Avocado User Guide

Introduction

Avocado is a variant caller built on top of Apache Spark to allow rapid variant calling on cluster/cloud computing environments. Avocado is built on ADAM’s APIs, and achieves variant calling accuracy that is similar to state-of-the-art tools while being able to drop variant calling latency to approximately 15 minutes when running on a 1,024 core cluster.

Workflows Supported

Avocado is run through the avocado-submit command line:

./bin/avocado-submit
Using SPARK_SUBMIT=/usr/local/bin/spark-2.2.1-bin-hadoop2.7/bin/spark-submit

Usage: avocado-submit [<spark-args> --] <avocado-args> [-version]

Choose one of the following commands:

biallelicGenotyper : Call variants under a biallelic model
discover : Discover variants in reads
jointer : Joint call and annotate variants.
mergeDiscovered : Merge variants discovered from reads of multiple samples
reassemble : Reassemble reads to canonicalize variants
trioGenotyper : Call variants in a trio under a biallelic model

The avocado-submit script follows the same conventions as the adam-submit command line, whose documentation can be found here. As a result, just like ADAM, Avocado can be deployed on a local machine, on AWS, an in-house cluster running YARN or SLURM, or using Toil.

Avocado supports several workflows:

  • Single sample germline variant calling: Avocado’s BiallelicGenotyper runs on a single sample at a time, and can generate both variants-only (VCF) and all-sites (gVCF) output.
  • Joint variant calling: Avocado supports jointly calling variants from a collection of gVCF-styled inputs.

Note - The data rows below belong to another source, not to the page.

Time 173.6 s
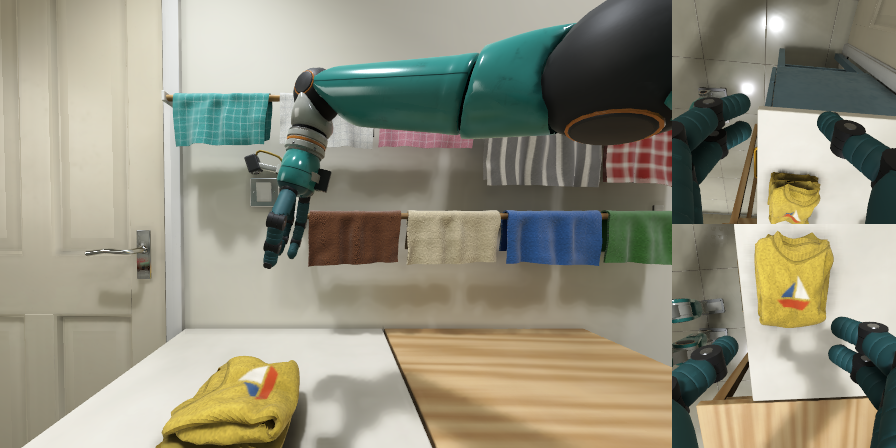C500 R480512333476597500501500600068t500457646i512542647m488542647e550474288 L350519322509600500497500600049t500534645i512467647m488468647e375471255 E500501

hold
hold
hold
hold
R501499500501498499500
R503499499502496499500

Avocado also contains code to reassemble variants, and a pedigree variant caller. However, this code is experimental and is thus unsupported.

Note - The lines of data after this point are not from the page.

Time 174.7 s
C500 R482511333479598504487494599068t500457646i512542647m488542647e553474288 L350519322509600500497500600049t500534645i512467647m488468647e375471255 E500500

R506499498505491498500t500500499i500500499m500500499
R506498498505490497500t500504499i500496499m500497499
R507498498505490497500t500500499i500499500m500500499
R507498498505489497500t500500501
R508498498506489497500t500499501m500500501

For genotyping, Avocado uses a probabilistic model that assumes that sites are biallelic. This model is derived from the biallelic model used by the Mpileup variant caller, but modified to better call multiallelic sites. When used with the INDEL realigner from ADAM, Avocado has >99% accuracy when genotyping SNPs, and >96% accuracy when genotyping INDELs.

Building Avocado from Source

You will need to have Apache Maven version 3.1.1 or later installed in order to build Avocado.

Note: The default configuration is for Hadoop 2.7.3. If building against a different version of Hadoop, please pass -Dhadoop.version=<HADOOP_VERSION> to the Maven command.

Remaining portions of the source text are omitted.